La décision coupe le seul accès terrestre pour le Qatar, menaçant ainsi ses importations de produits alimentaires frais et de matières premières nécessaires pour ses projets d'infrastructure de quelque 200 milliards de dollars liés au Mondial 2022 de football, selon des analystes. Mais les exportations qatariennes de gaz naturel liquéfié (GNL) et de pétrole, qui procurent plus de 90 % des revenus publics, resteront quasiment intactes.
"Hausse des prix et retard dans les projets"
"Environ 40 % de l'approvisionnement alimentaire du Qatar transite par la frontière terrestre avec l'Arabie saoudite", selon une étude d'Anthony Skinner, directeur pour le Moyen-Orient de Verisk Maplecroft, un cabinet de conseil mondial en risques. Désormais, les autorités qatariennes "dépendront de plus en plus du fret maritime et aérien, ce qui augmentera les coûts et l'inflation", explique-t-il.
L'impact a été immédiat puisque des habitants de Doha, paniqués, ont, dès l'annonce, pris d'assaut les supermarchés pour se faire des stocks en vivres malgré les assurances du gouvernement qu'il n'y aurait pas de pénurie. L'alternative pour le Qatar est d'importer des vivres d'Iran ou d'Oman par voie maritime, et par avion depuis la Turquie, l'Europe et l'Asie du Sud-Est.
L'Arabie saoudite et ses alliés ont suspendu les liaisons aériennes avec le Qatar et fermé les bureaux de la compagnie aérienne de ce pays. Selon Anthony Skinner, ces mesures obligeraient Qatar Airways – déjà affectée par l'interdiction à bord des ordinateurs portables décidée par l'administration Trump – à changer de routes, causant des surcoûts d'exploitation. Bien que les échanges commerciaux du Qatar avec ses voisins du Golfe sont limités, ses exportations vers l'Arabie saoudite, estimées à 896 millions de dollars par l'ONU, seront réduites à zéro.

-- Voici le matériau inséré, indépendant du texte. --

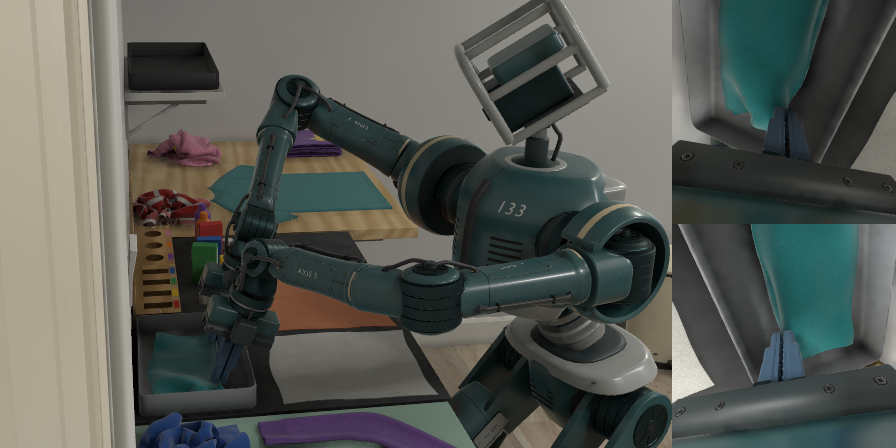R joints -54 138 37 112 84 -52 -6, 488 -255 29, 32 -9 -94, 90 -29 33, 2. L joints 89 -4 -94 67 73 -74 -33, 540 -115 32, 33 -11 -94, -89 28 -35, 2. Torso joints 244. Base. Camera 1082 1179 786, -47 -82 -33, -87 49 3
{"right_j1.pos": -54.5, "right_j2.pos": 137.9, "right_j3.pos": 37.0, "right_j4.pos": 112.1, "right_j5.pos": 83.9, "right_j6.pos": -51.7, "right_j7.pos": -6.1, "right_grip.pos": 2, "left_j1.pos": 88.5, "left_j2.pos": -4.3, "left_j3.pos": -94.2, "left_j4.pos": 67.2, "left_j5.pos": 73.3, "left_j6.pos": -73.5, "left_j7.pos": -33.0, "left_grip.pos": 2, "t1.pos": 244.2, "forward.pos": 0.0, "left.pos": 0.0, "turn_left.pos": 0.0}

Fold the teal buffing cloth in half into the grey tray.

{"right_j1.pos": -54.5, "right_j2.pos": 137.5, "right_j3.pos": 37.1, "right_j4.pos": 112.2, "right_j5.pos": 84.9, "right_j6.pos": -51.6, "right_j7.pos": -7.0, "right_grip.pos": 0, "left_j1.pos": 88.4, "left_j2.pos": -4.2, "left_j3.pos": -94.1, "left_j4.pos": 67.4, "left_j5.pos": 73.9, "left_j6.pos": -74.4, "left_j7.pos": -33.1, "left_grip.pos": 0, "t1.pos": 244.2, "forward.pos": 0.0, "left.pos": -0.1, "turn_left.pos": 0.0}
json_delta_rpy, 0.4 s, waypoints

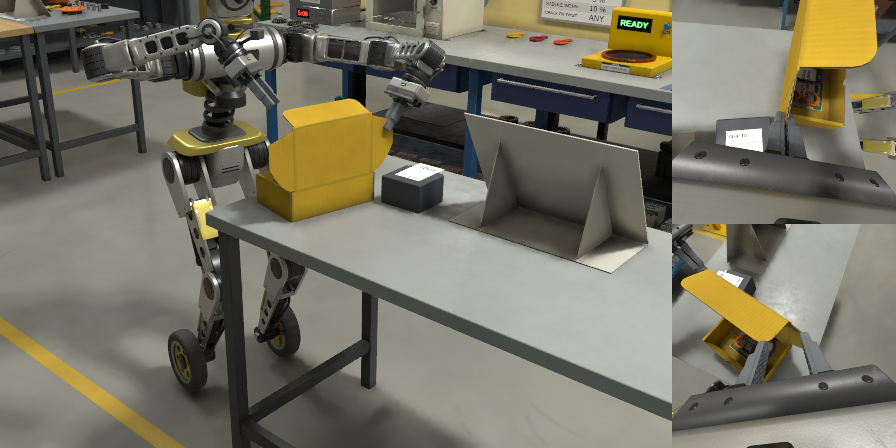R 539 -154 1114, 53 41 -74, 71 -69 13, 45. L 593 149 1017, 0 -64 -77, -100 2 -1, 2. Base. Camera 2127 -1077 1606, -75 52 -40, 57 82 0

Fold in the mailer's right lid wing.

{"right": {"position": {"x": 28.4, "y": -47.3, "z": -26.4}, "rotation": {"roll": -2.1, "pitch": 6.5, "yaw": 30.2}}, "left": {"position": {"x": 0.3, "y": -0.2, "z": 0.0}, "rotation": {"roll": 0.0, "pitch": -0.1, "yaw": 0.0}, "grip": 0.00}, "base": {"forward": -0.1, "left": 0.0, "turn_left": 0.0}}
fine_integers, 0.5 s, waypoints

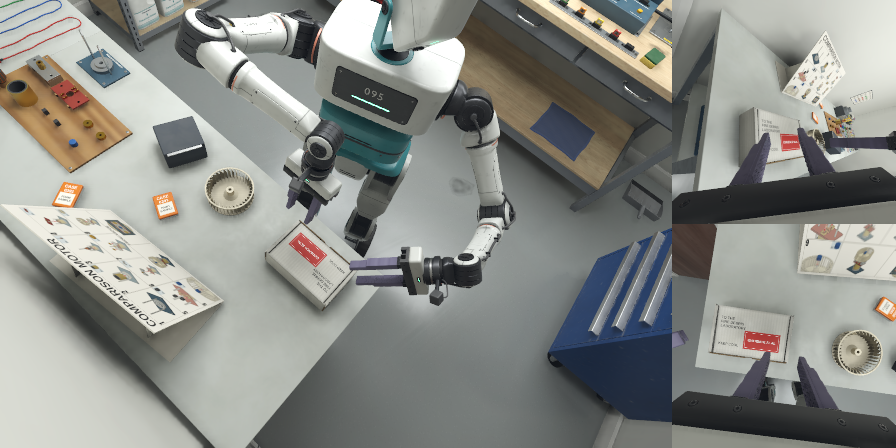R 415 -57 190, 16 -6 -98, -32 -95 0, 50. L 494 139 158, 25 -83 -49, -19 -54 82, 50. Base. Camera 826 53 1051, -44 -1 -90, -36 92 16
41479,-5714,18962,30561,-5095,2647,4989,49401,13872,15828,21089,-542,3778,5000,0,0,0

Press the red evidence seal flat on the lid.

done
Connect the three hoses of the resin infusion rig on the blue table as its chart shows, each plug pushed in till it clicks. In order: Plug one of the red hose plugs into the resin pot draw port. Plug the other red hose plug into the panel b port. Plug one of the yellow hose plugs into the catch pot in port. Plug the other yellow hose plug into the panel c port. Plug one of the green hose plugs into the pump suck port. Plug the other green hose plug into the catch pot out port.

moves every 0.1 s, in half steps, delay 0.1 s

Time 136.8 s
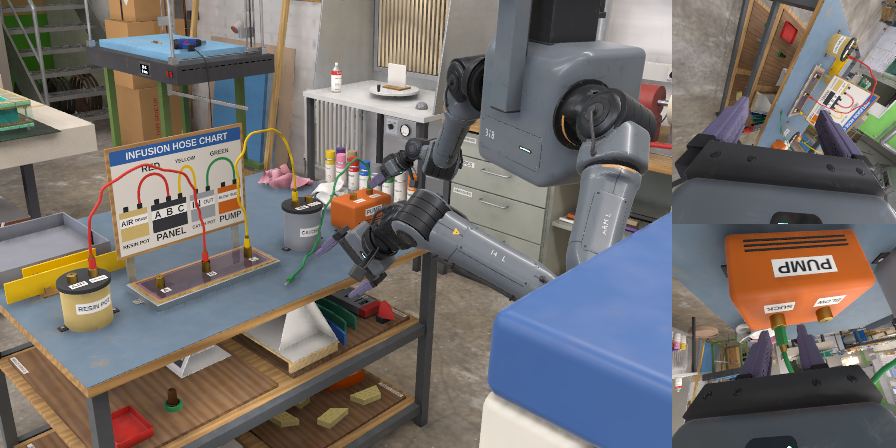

Secteur des énergies intact
Le petit émirat de 2,4 millions d'habitants, dont 10 % d'autochtones, a l'un des revenus annuels par habitant les plus élevés au monde, avec plus de 100.000 dollars. La fermeture du poste-frontière avec l'Arabie saoudite forcera les constructeurs de projets d'infrastructure à importer leurs matériaux par mer, relevant les prix et retardant potentiellement ces projets, a indiqué Anthony Skinner.
Mais il n'y aura pas d'impact sur les livraisons énergétiques du Qatar, qui transiteront par le détroit d'Hormuz vers le Japon et l'Asie du Sud-Est. Premier exportateur mondial de GNL (600.000 barils par jour), le Qatar en livre annuellement 80 millions de tonnes par méthaniers, mais seules 10 % sont destinées à des pays du Moyen-Orient, dont les Émirats arabes unis et l'Égypte.
Par gazoduc, le Qatar exporte quelque 3,1 milliards de pieds cubes de GNL par jour aux Émirats arabes unis et à Oman. L'Égypte a importé l'an dernier 60 % de ses besoins en GNL du Qatar. "Il est difficile pour les Émirats d'arrêter leurs importations de gaz du Qatar, surtout pendant les mois d'été. Ils en ont besoin et il n'y a pas d'alternative", selon l'expert koweïtien Kamel al-Harami.